5. Vorrichtung nach Anspruch 4,
dadurch gekennzeichnet, daß
die Homogenisierungsrolle eine Länge aufweist, die der Länge der Tabakpreßkammer (17)
entspricht.
6. Vorrichtung nach Anspruch 4 oder 5,
dadurch gekennzeichnet, daß
wenigstens zwei, insbesondere vier gleichmäßig über einen Umfang angeordnete Homogenisierungsrollen
(18, 19, 20, 21) zur radialen Begrenzung der Tabakpreßkammer (17) vorgesehen sind.
7. Vorrichtung nach einem der Ansprüche 4 bis 6,
dadurch gekennzeichnet, daß
wenigstens eine, insbesondere die beim Gebrauch obere Homogenisierungsrolle (21) zur
Ausbildung einer länglichen Zugangsöffnung zur Tabakpreßkammer (17) entfernbar, insbesondere
abschwenkbar ist.
8. Vorrichtung nach einem der Ansprüche 4 bis 7,
dadurch gekennzeichnet, daß
eine der Homogenisierungsrollen (18) entweder direkt oder indirekt über ein Getriebe,
einen Riemen, eine Kette oder dergleichen mit einem Antrieb, insbesondere Elektromotor
(22) in Drehverbindung steht, während diese und alle übrigen Homogenisierungsrollen
untereinander über Zahnräder (23, 24, 25, 26; 34), Ketten oder dergleichen drehverbunden
sind.
9. Vorrichtung nach einem der Ansprüche 4 bis 8,
dadurch gekennzeichnet, daß
der Tabakpreßkammer (17) eine Waage (12) zur Bestimmung der für eine Zigarette erforderlichen
Tabakmenge vorgeordnet ist.
10. Vorrichtung nach Anspruch 9,
dadurch gekennzeichnet, daß
die Waage (12) eine Schale (16) zur Aufnahme losen Fein schnitt-Tabaks mit einer Breite
(B) entsprechend der Länge der zugeordneten Tabakpreßkammer (17) aufweist.
11. Vorrichtung nach Anspruch 10,
dadurch gekennzeichnet, daß
die Schale (16) der Tabakwaage (12) abnehmbar oder in Richtung zur Tabakpreßkammer
bzw. deren Zugangsöffnung hin schwenkbar ist.
12. Vorrichtung nach Anspruch 10 oder 11,
dadurch gekennzeichnet, daß
der Tabakwaage (12) eine Display-Einrichtung (13) mit Monitor (15) zur Anzeige der
vorbestimmten Tabakmengen für die herzustellenden Zigaretten zugeordnet ist.
13. Vorrichtung nach einem der Ansprüche 7 bis 12,
dadurch gekennzeichnet, daß
die der Zugangsöffnung der Tabakpreßkammer (17) zugeordnete Homogenisierungsrolle
(21) zwischen zwei Armen (27) drehgelagert ist, die um eine sich parallel zur Längsachse
der Homogenisierungsrolle (21) bzw. Tabakpreßkammer (17) erstreckende Achse (28) am
Gehäuse (29) der Vorrichtung (10) verschwenkbar gelagert ist derart, daß diese Homogenisierungsrolle
(21) nach Art einer "Kappsäge" aus einer Tabakpreßkammer-Öffnungsstellung (O) in eine
Tabakpreßkammer-Schließstellung (S) und umgekehrt verschwenkbar ist.
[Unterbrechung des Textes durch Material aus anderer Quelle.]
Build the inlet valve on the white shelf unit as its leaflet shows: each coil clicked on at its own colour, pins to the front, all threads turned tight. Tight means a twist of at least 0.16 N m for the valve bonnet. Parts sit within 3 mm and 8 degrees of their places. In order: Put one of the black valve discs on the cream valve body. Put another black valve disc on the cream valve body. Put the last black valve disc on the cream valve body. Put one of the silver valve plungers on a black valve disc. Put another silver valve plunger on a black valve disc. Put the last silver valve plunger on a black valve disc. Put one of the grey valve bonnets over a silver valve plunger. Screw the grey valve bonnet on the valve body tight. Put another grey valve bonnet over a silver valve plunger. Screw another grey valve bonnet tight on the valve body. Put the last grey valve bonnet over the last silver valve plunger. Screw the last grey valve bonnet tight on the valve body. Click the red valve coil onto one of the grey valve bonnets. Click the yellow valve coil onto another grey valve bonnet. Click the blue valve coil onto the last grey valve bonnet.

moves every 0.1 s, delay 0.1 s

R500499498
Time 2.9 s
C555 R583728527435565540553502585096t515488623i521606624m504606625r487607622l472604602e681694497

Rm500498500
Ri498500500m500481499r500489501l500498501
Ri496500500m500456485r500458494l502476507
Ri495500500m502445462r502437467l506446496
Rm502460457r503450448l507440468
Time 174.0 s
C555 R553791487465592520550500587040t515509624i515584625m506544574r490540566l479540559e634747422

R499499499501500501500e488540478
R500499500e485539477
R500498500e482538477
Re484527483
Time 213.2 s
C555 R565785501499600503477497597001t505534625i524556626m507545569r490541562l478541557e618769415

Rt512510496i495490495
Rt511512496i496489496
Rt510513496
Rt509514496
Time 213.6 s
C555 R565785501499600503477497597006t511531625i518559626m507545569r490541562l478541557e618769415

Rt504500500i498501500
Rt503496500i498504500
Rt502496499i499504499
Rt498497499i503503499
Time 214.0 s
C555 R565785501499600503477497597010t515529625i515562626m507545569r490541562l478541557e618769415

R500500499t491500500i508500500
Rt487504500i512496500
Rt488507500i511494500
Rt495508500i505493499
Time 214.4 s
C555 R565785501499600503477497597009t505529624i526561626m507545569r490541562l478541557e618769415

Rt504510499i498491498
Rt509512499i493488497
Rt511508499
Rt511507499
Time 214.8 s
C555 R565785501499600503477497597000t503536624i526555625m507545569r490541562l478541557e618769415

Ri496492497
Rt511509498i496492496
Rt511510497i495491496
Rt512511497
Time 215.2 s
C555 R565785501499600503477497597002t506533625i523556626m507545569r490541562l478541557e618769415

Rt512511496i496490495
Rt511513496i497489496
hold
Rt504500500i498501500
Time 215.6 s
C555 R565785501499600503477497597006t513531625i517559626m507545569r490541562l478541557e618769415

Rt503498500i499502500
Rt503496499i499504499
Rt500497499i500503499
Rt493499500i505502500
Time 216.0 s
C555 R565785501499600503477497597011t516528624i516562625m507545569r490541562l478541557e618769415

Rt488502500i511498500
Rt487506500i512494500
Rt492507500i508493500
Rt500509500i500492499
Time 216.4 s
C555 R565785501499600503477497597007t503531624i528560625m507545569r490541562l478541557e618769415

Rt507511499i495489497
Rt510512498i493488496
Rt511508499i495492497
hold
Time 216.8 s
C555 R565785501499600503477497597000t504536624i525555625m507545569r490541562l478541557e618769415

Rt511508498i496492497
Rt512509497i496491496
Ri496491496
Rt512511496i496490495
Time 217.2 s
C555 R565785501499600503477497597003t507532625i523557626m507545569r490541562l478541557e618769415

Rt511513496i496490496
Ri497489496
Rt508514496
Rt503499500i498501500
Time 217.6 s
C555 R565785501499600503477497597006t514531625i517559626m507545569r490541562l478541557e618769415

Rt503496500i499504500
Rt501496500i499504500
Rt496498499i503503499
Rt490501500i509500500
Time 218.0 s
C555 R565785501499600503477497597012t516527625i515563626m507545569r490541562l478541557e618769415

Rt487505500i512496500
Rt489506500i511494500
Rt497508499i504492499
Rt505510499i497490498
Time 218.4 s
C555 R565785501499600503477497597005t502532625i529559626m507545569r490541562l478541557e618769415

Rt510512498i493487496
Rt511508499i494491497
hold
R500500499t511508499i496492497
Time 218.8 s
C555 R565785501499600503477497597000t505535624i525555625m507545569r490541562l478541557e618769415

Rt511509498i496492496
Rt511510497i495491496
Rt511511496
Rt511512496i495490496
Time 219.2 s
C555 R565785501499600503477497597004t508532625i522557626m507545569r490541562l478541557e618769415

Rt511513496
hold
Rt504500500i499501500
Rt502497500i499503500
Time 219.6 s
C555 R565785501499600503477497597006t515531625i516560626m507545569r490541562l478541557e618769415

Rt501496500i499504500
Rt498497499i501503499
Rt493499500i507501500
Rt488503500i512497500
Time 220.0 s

14. Vorrichtung nach einem der Ansprüche 4 bis 13,
dadurch gekennzeichnet, daß
dem freien Ende der auf die Aufstecktülle (30) gesteckten Zigarettenpapierhülse (31)
ein Anschlag (36) zugeordnet ist.
15. Vorrichtung nach einem der Ansprüche 4 bis 14,
dadurch gekennzeichnet, daß
über die Homogenisierungsrollen (18, 19, 20, 21) ein Wickelband (37) geführt ist unter
Ausbildung einer Schlinge (38) um die Tabakpreßkammer (17) herum.
16. Vorrichtung nach Anspruch 15,
dadurch gekennzeichnet, daß
die die Tabakpreßkammer (17) radial begrenzende Schlinge (38) beim Entfernen, insbesondere
Abschwenken der wenigstens einen Homogenisierungsrolle (21) offenbar ist unter Ausbildung
einer länglichen Zugangsöffnung zur Tabakpreßkammer (17).